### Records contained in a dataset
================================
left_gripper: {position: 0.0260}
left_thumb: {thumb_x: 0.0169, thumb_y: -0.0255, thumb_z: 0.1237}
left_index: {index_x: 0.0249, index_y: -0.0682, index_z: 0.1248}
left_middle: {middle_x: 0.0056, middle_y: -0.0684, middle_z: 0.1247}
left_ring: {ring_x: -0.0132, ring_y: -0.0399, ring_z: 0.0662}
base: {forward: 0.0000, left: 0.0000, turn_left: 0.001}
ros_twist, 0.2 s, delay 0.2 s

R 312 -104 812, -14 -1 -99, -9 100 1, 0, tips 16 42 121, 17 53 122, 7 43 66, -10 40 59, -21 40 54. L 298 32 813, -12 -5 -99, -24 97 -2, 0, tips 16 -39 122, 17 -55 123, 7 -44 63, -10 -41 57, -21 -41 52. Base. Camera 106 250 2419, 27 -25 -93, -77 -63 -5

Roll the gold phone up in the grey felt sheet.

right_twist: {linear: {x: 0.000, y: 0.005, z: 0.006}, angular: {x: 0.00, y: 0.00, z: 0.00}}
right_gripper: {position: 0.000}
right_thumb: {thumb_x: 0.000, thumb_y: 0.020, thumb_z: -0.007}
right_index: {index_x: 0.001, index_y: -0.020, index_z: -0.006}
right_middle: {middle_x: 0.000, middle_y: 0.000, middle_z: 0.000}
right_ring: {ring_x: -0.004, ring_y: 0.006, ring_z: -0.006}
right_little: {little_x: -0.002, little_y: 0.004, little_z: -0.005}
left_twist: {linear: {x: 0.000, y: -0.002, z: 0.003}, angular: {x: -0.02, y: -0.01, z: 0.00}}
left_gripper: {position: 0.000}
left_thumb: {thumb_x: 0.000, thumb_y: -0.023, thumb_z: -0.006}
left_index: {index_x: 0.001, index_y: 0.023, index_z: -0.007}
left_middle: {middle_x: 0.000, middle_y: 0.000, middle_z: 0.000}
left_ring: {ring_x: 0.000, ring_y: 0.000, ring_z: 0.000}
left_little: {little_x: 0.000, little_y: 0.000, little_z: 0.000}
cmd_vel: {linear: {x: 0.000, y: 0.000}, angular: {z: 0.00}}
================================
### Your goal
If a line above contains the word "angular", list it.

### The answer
right_twist: {linear: {x: 0.000, y: 0.005, z: 0.006}, angular: {x: 0.00, y: 0.00, z: 0.00}}
left_twist: {linear: {x: 0.000, y: -0.002, z: 0.003}, angular: {x: -0.02, y: -0.01, z: 0.00}}
cmd_vel: {linear: {x: 0.000, y: 0.000}, angular: {z: 0.00}}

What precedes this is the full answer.